Kim Kardashian has no stake in the game.
In 1969, performance artist VALIE EXPORT held viewers at gunpoint in the cinema and demanded that they look at her unshaved vagina. She called the piece "Action Pants: Genital Panic." In 2005, Marina Abramovic recreated it at the Guggenheim.
Kim Kardashian has no stake in the game.
Several studies on lesbians' relationship to physicality, grooming, and adornment emphasize hair as an integral mode through which dyke, butch, and transmasc lesbians communicate identity. It's the split-ended tension of a boyish haircut and a full bush, one that scholars Célia Laplace and Sophie Devineau deem a "subversive weapon," a "strategy for claiming power," and a "stake in the fight against the system of masculine domination."
Kim Kardashian has no stake in the game.
Helen Chadwick photographed herself lying corpse-like, nude, thinly veiled, and full-bushed in a coffin-cum-refrigerator. The year was 1977. She titled the image "In The Kitchen (Fridge)."
Kim Kardashian has no stake in the game.
Her commercialization of the bush enacts what fashion theorist Maria McKinney Valentin calls signification exhaustion, or when an image loses its "intrinsic meaning because the visual signs are removed from the culture that generated them." The mass production of the merkin recalls philosopher Walter Benjamin's notion of aura degradation, in which the technological reproduction of an art object erodes it of its authenticity, "profoundly modifying [its] effects."

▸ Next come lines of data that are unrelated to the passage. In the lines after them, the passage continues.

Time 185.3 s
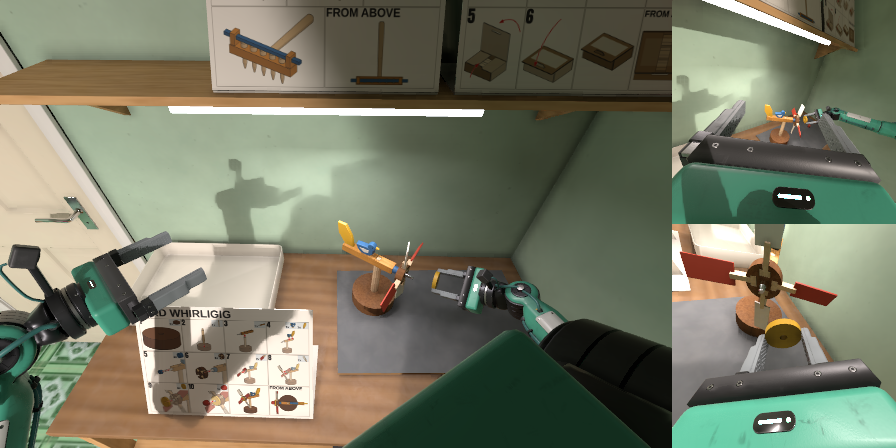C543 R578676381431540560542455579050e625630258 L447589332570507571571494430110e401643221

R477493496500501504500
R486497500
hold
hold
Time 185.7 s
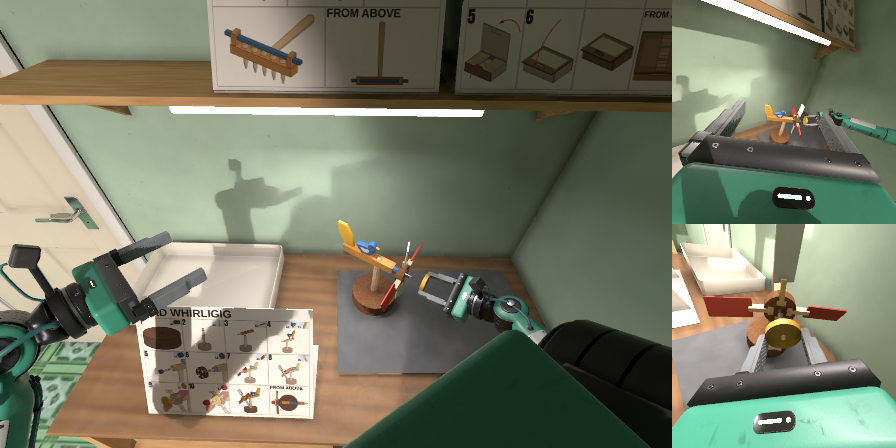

Kim Kardashian has no stake in the game, but she is a marketing genius. She has perfectly placed a commercial substitution for the hair that she has publicly encouraged women to remove. Fashion stylist Law Roach, when asked his thoughts on the SKIMS thong, articulated the Kardashians' marketing tactic with the poise of heavy PR training: "We are all waiting to buy something from them. Maybe they haven't invented it, yet but I truly believe that they will. And when they do, we'll all buy it."
But instead of buying it, you can grow your own bush. You can make your own merkin. Or you could even attend the Lesbian Studies conference, where a group of unruly dykes hosted the DIY merkin making workshop pictured in this article.
Perhaps Kim Kardashian's faux hair g-string is a humorous iteration of body modification and parody, an extension of her body's own falsehood. Perhaps she's banking on the same irony of artifice as a previous SKIMS product that reached virality (ie, the nipple push-up bra that was designed to emulate not wearing a bra while still wearing one). Maybe Kim K is actually a lesbian with an acute feminist sensibility and a cutting sense of wit.
Regardless of your take on the intentions of the SKIMS thong, its reception must be contextualized within the brand's long-held strategy of popularizing aesthetics from systemically marginalized communities – namely Black communities and sex workers – to plump and pad the Kardashian pocket. It must also be understood as inextricable from the history of women's oppression, queer oppression, and the exploitation of gendered labor.
One thing is clear from the sold-out merkin: we're starting to buy the idea of the bush. But some things should not be for sale. The bush was never meant to be curated, color-matched, or algorithmically optimized; it was meant to grow unruly, to mark the body as its own territory. The queer and feminist histories of the merkin remind us that resistance can be soft, tangled, handmade, and defiantly visible. What Kim Kardashian sells as parody, we have long understood as praxis: the refusal to be made palatable. You don't need a checkout cart to reclaim your flesh. You grow it. You wear it wrong. You show it anyway.